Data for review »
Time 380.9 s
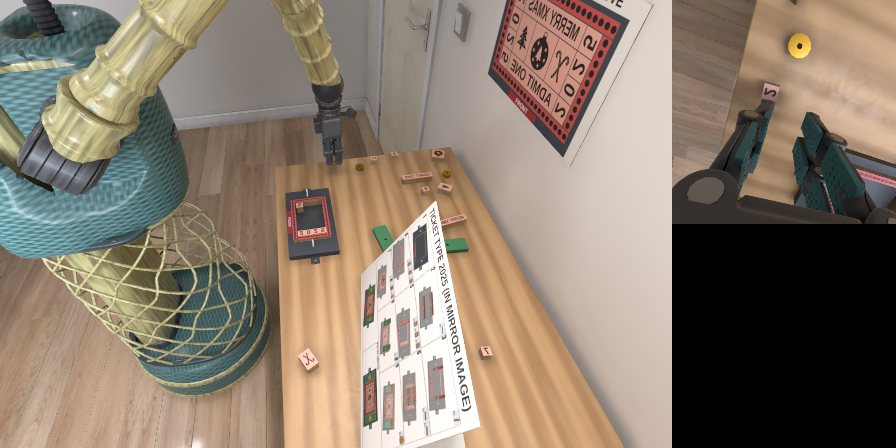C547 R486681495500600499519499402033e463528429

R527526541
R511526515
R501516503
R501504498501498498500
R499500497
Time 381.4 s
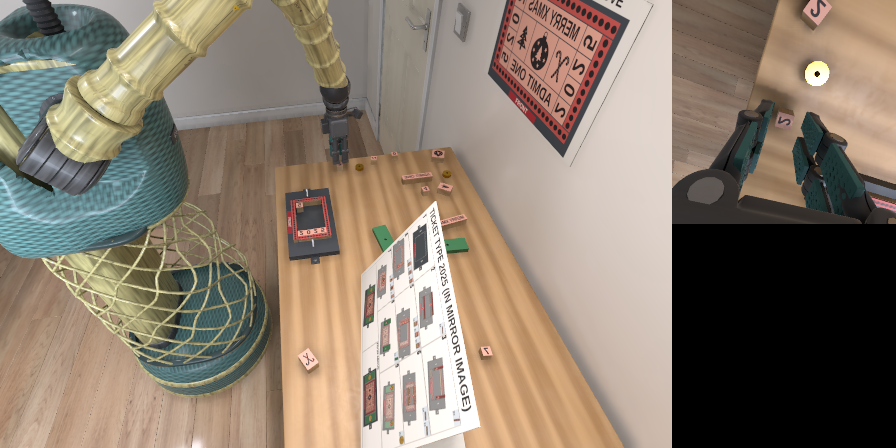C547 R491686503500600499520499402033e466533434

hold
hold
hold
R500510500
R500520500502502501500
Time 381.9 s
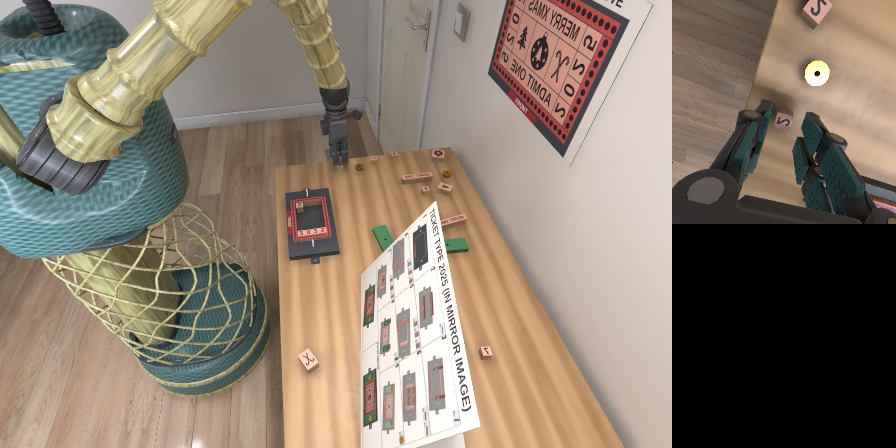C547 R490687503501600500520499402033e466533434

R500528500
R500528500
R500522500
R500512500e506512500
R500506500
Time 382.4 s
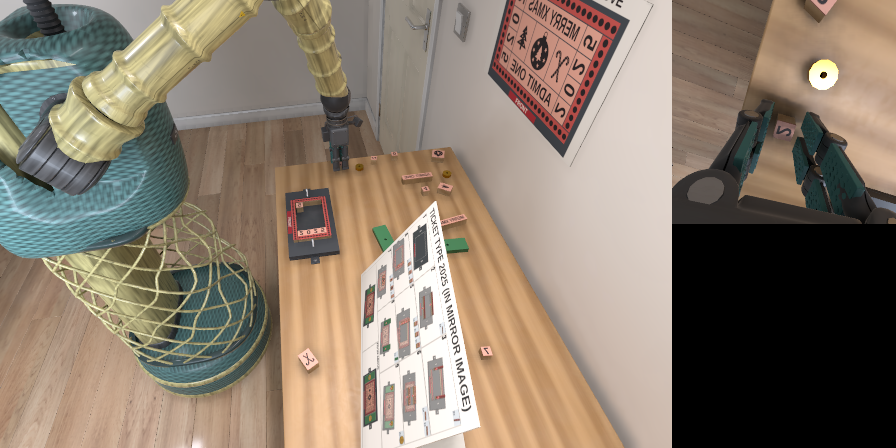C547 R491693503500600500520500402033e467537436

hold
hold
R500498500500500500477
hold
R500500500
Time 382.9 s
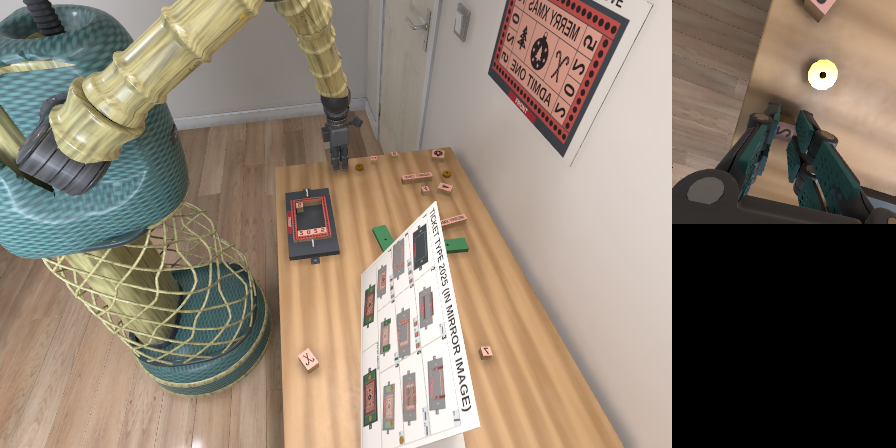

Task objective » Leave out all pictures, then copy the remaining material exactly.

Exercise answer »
Time 380.9 s
C547 R486681495500600499519499402033e463528429

R527526541
R511526515
R501516503
R501504498501498498500
R499500497
Time 381.4 s
C547 R491686503500600499520499402033e466533434

hold
hold
hold
R500510500
R500520500502502501500
Time 381.9 s
C547 R490687503501600500520499402033e466533434

R500528500
R500528500
R500522500
R500512500e506512500
R500506500
Time 382.4 s
C547 R491693503500600500520500402033e467537436

hold
hold
R500498500500500500477
hold
R500500500
Time 382.9 s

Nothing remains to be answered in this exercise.